La soledad y el aislamiento social son factores de riesgo porque incrementan la vulnerabilidad. No sólo la soledad real, sino también la vivencia de soledad. Los deprimidos presentan pérdida de energía e interés, sentimientos de culpa, dificultades de concentración, pérdida de apetito y pensamientos de muerte o suicidio.

La inhibición y la pérdida de interés son los síntomas clave. Otros signos y síntomas son los cambios en las funciones cognitivas, en el lenguaje y las funciones vegetativas (como el sueño, el apetito y la actividad sexual).

Los deprimidos no suelen ser muy conversadores. Y cuando hablan pueden alejar a los demás con sus rezongos. Si muestran una visión pesimista de sí mismos y del mundo es porque en su fuero interno sienten impotencia y fracaso. Nada (ni intelectual ni estético, ni alimentario ni sexual) los atrae lo suficiente. La existencia pierde sabor y sentido. Están agobiados y ansiosos. Por eso buscan a la vez excitación y calma. “No tengo futuro”, “no tengo fuerzas”, “no valgo nada.” Si no lo dicen, lo dan a entender. Están agobiados por todas partes: la temporalidad, la motivación, el valor.

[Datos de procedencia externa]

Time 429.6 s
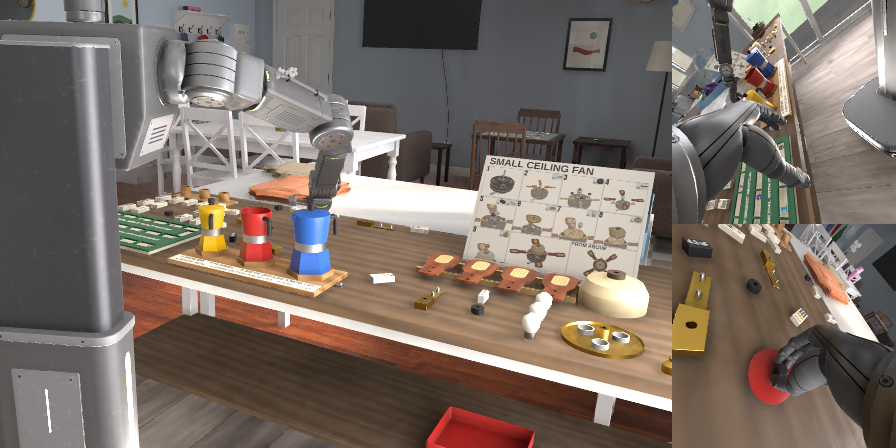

Pocas veces el varón deprimido es dado al discurso psicológico y se autoaconseja una consulta. Pocas veces expresa la alteración de su estado de ánimo a través de síntomas psíquicos como la tristeza, la labilidad emocional o la ideación depresiva.

A lo sumo, consulta con un médico. Y la depresión puede pasar inadvertida si el profesional no advierte que se está manifestando como fatiga, astenia, dolores difusos, cefaleas, insomnio, pérdida de peso. El deprimido varón suele quedarse en los síntomas físicos de su malestar, incapaz de identificar las emociones y expresarlas con palabras. Más que tristeza, lo que predomina es la irritabilidad. Bueno, no todos los hombres deprimidos viven en mortecino abatimiento. Algunos son más ruidosos: violencia, consumo de drogas. O disimulan: adicción al trabajo.

Las actuales investigaciones sobre los géneros se preguntan por las condiciones de producción socio-históricas de la subjetividad. El género no es universal sino propio de determinada cultura.

Los varones son criados en nuestra sociedad para ser exitosos y restringir la expresión de emociones. Deben controlarse y son forzados a expresarse mediante la agresión. Ser “fuerte” significa soportar dolor físico y psíquico, y desvalorizar los afectos, en particular la tristeza. “Ser fuertes” es encarar la adversidad sin demostrar emociones (señal de debilidad). La depresión y sus manifestaciones serán una oportunidad para lograr un nuevo modelo de masculinidad en que sea posible la expresión de afecto y ternura.

Luis Hornstein es psicoanalista, premio Konex de Platino en Psicoanálisis (1996-2006).